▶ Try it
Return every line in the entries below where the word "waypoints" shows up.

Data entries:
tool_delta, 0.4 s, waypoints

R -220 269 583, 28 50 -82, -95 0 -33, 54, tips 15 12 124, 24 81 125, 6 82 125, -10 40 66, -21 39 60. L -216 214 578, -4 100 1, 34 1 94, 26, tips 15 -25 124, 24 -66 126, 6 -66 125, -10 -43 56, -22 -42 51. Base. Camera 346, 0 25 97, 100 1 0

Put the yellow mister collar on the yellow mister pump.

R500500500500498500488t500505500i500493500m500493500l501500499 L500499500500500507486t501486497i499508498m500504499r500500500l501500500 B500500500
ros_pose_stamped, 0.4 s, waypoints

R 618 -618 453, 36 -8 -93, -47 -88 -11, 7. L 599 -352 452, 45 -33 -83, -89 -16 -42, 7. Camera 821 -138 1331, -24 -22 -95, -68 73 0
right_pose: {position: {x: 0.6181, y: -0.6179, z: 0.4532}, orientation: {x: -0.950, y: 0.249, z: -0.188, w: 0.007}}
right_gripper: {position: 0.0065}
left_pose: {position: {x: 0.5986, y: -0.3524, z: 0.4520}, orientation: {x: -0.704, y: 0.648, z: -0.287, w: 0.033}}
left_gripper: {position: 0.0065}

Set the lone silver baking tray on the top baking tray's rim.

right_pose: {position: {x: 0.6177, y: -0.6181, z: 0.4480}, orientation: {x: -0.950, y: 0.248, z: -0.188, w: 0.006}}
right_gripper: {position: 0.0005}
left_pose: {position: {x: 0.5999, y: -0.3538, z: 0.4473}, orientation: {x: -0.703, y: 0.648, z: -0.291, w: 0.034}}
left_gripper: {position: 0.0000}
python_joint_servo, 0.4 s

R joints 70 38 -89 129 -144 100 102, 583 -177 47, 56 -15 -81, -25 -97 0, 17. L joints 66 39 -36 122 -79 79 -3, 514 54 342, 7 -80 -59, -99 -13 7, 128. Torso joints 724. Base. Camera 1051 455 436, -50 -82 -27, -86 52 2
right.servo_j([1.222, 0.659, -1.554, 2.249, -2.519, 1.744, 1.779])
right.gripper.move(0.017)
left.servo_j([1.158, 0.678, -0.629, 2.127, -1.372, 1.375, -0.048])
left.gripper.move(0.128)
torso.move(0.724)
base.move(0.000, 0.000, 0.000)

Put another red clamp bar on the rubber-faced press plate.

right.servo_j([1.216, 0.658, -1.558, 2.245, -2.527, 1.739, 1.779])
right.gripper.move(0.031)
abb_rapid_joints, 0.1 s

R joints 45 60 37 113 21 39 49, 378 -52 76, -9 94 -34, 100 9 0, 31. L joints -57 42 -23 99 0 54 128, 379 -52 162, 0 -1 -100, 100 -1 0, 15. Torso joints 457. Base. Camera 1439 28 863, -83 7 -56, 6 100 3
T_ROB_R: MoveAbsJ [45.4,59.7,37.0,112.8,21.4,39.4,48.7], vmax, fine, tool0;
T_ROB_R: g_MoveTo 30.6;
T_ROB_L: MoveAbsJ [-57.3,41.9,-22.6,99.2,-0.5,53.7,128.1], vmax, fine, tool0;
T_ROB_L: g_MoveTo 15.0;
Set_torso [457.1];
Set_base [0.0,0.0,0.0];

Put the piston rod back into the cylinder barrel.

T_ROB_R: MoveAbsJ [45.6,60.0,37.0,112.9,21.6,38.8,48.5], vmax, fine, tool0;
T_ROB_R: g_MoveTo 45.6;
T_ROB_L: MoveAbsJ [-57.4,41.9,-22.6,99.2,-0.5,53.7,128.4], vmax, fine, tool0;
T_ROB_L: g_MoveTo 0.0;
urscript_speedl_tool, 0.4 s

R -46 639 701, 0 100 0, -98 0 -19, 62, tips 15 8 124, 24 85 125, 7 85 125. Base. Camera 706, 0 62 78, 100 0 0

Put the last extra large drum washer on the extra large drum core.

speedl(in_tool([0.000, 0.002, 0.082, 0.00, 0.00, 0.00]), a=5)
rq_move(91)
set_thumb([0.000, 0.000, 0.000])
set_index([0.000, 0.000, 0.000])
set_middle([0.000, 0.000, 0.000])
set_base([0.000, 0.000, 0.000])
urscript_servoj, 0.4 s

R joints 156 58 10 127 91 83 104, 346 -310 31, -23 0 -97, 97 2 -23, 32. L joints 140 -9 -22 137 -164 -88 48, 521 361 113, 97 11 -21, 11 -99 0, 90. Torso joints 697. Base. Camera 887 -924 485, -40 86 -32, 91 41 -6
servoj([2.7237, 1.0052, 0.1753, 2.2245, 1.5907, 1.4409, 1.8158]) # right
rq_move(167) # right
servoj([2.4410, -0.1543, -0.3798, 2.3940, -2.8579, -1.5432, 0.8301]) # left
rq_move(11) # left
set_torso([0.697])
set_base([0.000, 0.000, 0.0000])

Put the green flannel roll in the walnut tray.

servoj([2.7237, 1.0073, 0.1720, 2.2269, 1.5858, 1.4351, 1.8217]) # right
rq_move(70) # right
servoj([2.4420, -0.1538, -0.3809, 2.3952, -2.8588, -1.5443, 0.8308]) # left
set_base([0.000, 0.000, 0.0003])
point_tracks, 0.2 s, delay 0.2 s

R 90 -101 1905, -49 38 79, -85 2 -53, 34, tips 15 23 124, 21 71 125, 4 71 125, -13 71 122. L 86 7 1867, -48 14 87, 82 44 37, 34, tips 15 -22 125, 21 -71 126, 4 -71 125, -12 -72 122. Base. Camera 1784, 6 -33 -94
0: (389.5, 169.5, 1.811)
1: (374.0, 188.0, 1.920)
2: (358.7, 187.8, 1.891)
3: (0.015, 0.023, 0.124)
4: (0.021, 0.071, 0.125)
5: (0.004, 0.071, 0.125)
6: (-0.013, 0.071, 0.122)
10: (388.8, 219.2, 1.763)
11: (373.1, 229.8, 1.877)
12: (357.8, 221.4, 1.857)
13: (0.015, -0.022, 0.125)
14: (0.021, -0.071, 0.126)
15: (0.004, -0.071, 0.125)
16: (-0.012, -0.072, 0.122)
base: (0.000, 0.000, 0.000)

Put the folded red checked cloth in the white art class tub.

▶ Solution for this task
tool_delta, 0.4 s, waypoints
ros_pose_stamped, 0.4 s, waypoints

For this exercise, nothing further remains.